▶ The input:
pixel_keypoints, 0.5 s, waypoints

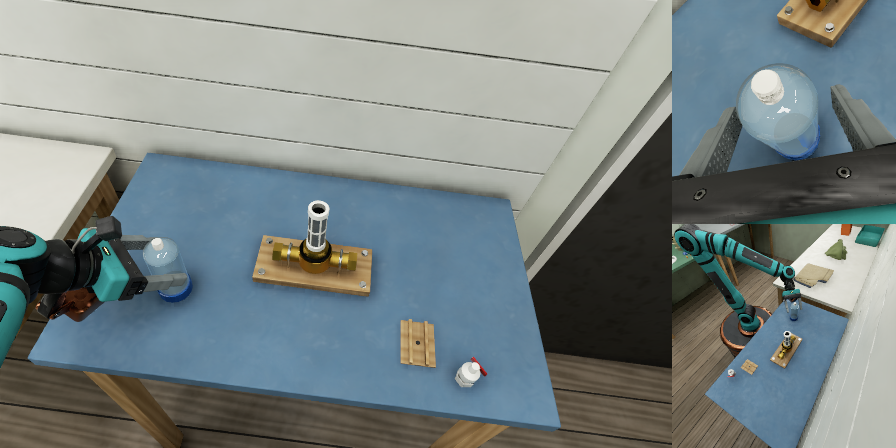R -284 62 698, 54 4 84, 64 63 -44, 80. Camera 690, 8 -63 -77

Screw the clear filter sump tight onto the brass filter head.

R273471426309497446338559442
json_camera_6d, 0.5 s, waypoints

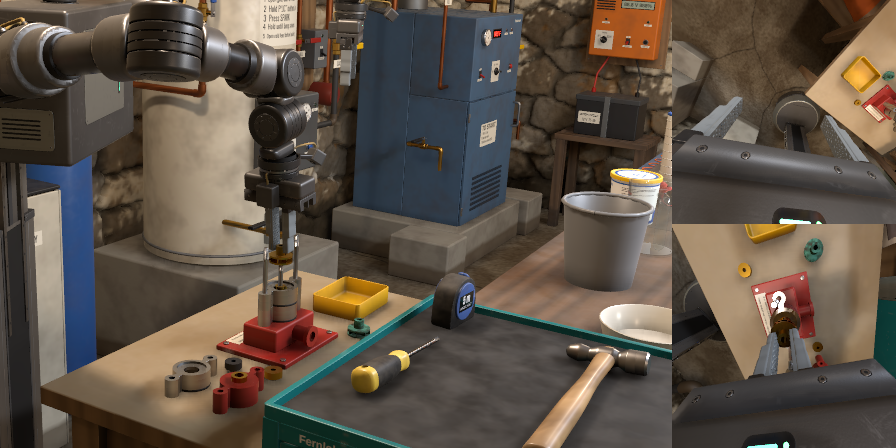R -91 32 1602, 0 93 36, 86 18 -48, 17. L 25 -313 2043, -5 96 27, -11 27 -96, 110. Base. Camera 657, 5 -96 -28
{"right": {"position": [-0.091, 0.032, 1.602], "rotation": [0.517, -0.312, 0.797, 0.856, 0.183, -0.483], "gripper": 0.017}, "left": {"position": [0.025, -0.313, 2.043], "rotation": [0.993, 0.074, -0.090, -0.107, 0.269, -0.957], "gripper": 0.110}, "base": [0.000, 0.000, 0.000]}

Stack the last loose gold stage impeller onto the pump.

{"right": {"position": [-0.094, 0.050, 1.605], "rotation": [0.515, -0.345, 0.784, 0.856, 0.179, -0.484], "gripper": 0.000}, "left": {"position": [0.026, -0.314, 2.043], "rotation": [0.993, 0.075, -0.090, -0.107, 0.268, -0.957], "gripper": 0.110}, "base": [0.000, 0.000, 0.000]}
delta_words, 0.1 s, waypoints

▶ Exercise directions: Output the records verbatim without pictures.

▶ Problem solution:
pixel_keypoints, 0.5 s, waypoints

R -284 62 698, 54 4 84, 64 63 -44, 80. Camera 690, 8 -63 -77

Screw the clear filter sump tight onto the brass filter head.

R273471426309497446338559442
json_camera_6d, 0.5 s, waypoints

R -91 32 1602, 0 93 36, 86 18 -48, 17. L 25 -313 2043, -5 96 27, -11 27 -96, 110. Base. Camera 657, 5 -96 -28
{"right": {"position": [-0.091, 0.032, 1.602], "rotation": [0.517, -0.312, 0.797, 0.856, 0.183, -0.483], "gripper": 0.017}, "left": {"position": [0.025, -0.313, 2.043], "rotation": [0.993, 0.074, -0.090, -0.107, 0.269, -0.957], "gripper": 0.110}, "base": [0.000, 0.000, 0.000]}

Stack the last loose gold stage impeller onto the pump.

{"right": {"position": [-0.094, 0.050, 1.605], "rotation": [0.515, -0.345, 0.784, 0.856, 0.179, -0.484], "gripper": 0.000}, "left": {"position": [0.026, -0.314, 2.043], "rotation": [0.993, 0.075, -0.090, -0.107, 0.268, -0.957], "gripper": 0.110}, "base": [0.000, 0.000, 0.000]}
delta_words, 0.1 s, waypoints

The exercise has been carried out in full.